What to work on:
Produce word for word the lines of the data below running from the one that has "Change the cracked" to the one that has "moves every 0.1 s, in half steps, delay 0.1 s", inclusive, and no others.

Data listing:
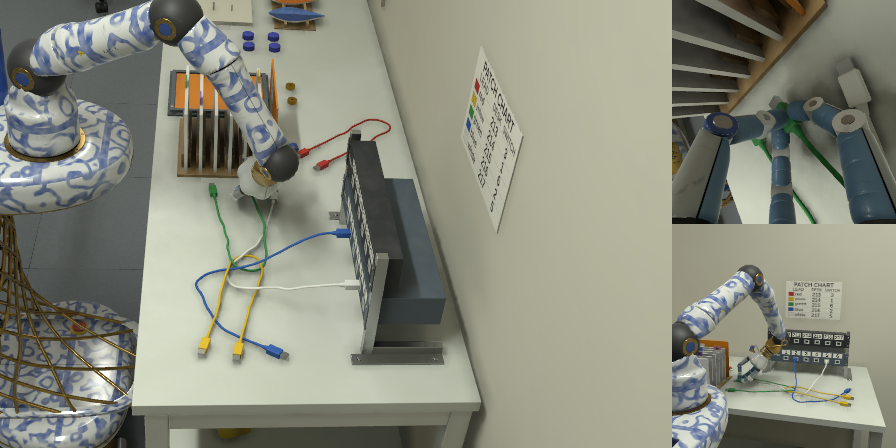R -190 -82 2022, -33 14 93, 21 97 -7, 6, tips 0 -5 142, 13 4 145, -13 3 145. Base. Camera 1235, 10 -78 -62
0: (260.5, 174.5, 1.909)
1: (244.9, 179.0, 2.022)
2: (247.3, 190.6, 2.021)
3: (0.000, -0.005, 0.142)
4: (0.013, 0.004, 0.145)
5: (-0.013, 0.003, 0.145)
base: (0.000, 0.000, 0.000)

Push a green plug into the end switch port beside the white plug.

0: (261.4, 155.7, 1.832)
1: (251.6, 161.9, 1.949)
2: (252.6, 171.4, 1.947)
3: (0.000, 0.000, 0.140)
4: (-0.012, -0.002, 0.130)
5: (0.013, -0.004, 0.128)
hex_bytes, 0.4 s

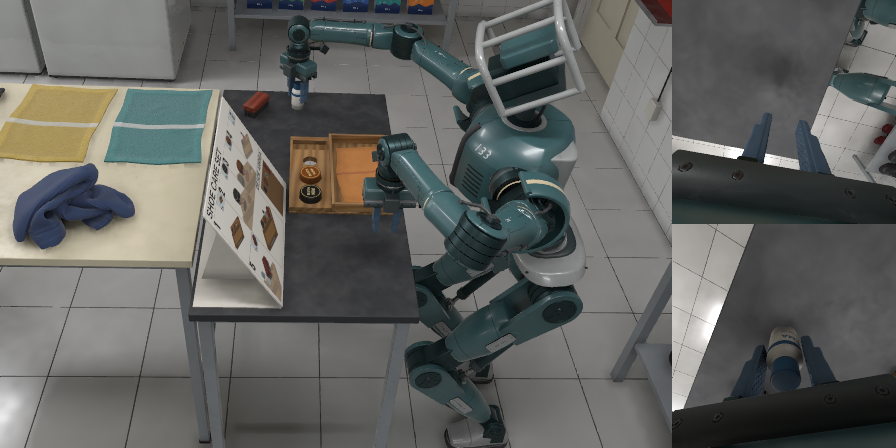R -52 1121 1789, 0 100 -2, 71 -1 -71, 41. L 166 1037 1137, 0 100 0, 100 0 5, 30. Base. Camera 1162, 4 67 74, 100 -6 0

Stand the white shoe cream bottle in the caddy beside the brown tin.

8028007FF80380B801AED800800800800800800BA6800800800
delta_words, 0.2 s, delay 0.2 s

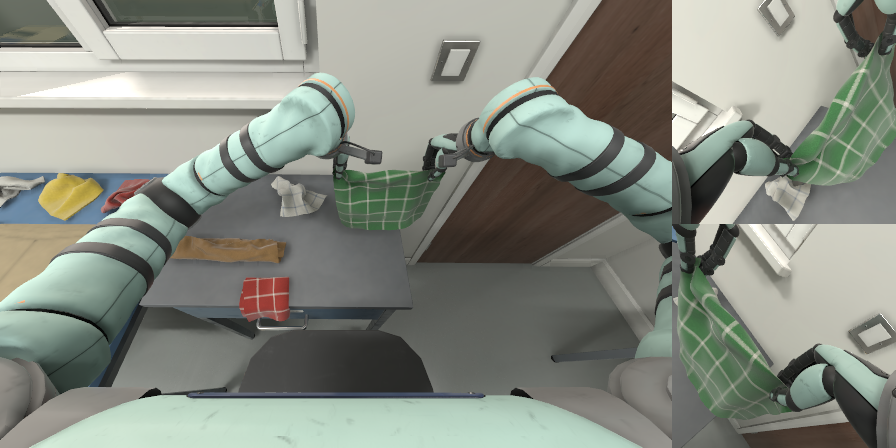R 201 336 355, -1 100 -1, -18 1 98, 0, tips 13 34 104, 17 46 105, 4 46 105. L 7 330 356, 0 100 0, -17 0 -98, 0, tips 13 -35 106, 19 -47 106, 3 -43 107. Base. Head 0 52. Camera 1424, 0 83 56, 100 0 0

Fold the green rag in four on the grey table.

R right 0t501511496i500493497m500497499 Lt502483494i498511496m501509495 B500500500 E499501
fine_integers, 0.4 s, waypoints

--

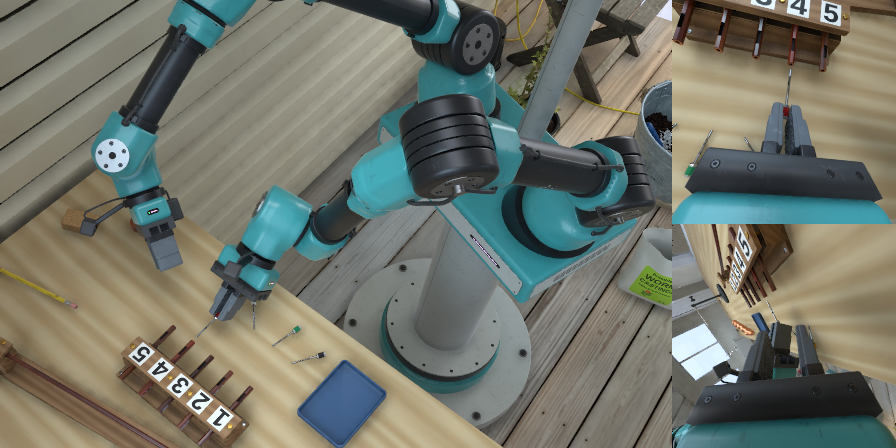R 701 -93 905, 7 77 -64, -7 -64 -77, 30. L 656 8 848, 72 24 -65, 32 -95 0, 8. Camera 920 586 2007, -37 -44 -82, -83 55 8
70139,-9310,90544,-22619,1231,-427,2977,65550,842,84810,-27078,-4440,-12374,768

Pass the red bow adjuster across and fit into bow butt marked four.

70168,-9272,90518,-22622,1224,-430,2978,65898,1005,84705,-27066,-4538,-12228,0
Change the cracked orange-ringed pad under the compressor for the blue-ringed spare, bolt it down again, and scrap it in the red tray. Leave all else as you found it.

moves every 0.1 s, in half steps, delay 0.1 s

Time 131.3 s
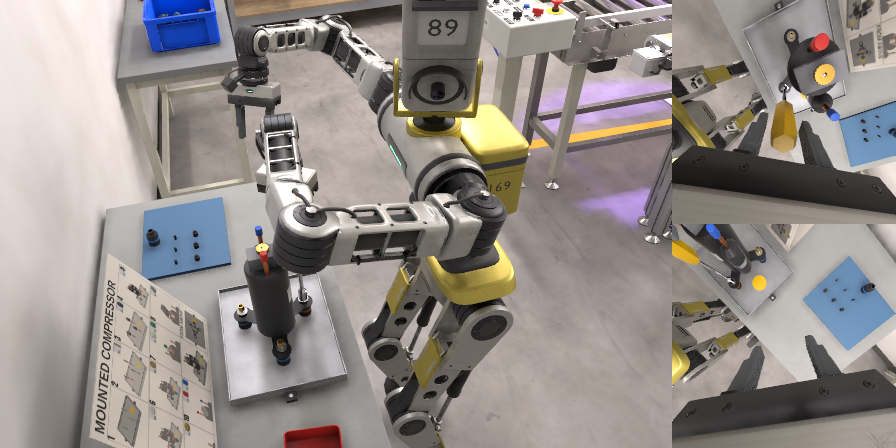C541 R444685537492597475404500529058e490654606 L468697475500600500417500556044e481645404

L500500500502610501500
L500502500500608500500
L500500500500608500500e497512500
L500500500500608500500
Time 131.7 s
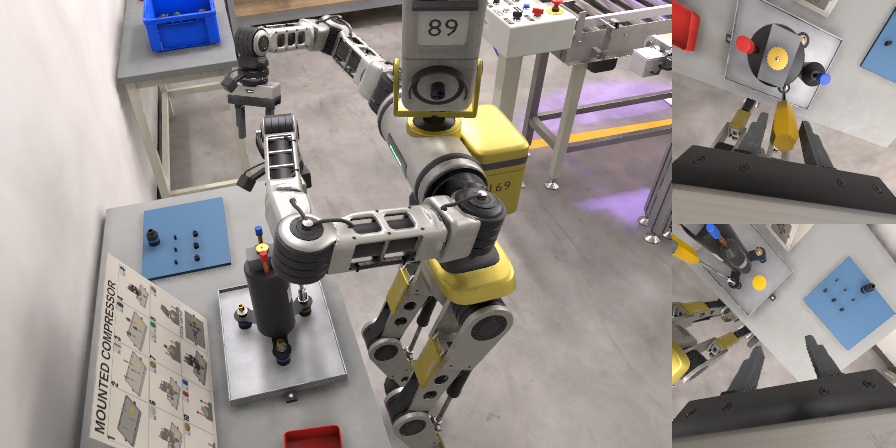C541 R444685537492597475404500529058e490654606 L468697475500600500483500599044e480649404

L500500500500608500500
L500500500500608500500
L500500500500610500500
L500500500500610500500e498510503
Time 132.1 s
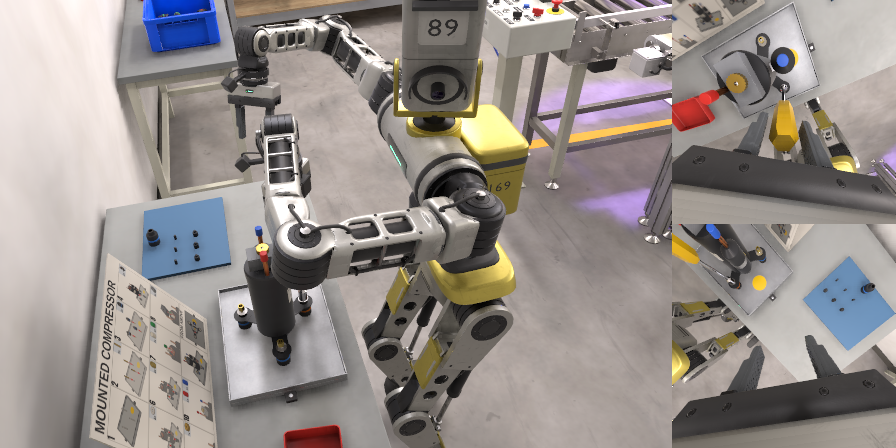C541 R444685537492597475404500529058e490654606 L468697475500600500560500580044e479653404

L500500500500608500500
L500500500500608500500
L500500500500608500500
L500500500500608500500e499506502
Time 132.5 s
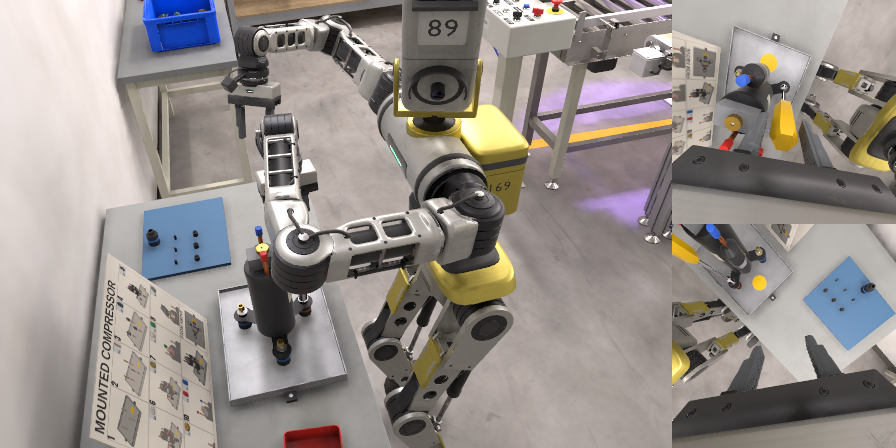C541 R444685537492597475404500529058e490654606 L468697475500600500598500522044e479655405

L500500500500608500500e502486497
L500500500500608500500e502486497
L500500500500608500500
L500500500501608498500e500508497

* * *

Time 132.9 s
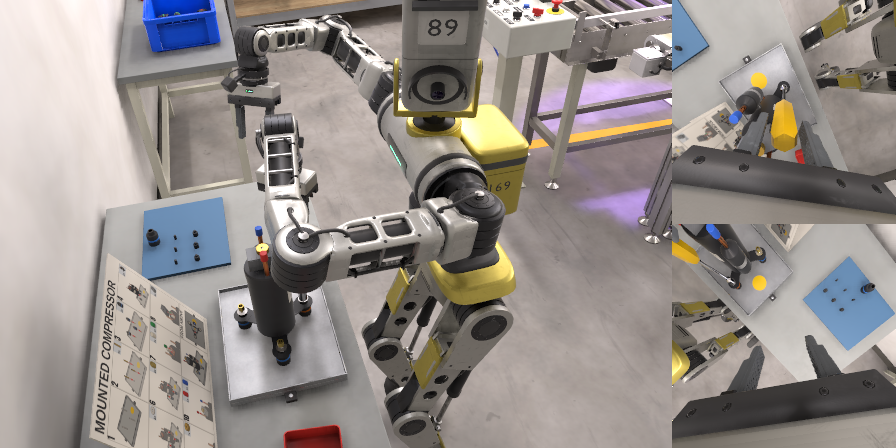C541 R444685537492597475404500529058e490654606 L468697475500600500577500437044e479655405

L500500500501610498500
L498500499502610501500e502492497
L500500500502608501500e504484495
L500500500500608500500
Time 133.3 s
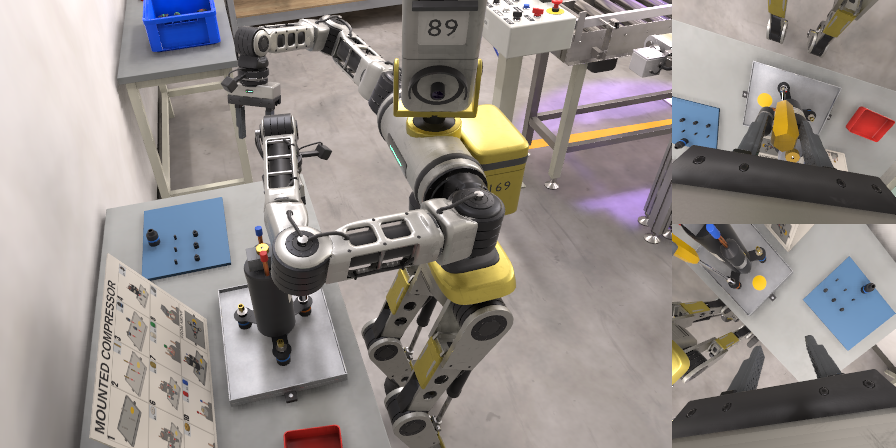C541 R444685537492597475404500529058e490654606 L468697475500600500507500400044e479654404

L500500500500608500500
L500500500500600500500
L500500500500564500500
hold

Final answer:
Change the cracked orange-ringed pad under the compressor for the blue-ringed spare, bolt it down again, and scrap it in the red tray. Leave all else as you found it.

moves every 0.1 s, in half steps, delay 0.1 s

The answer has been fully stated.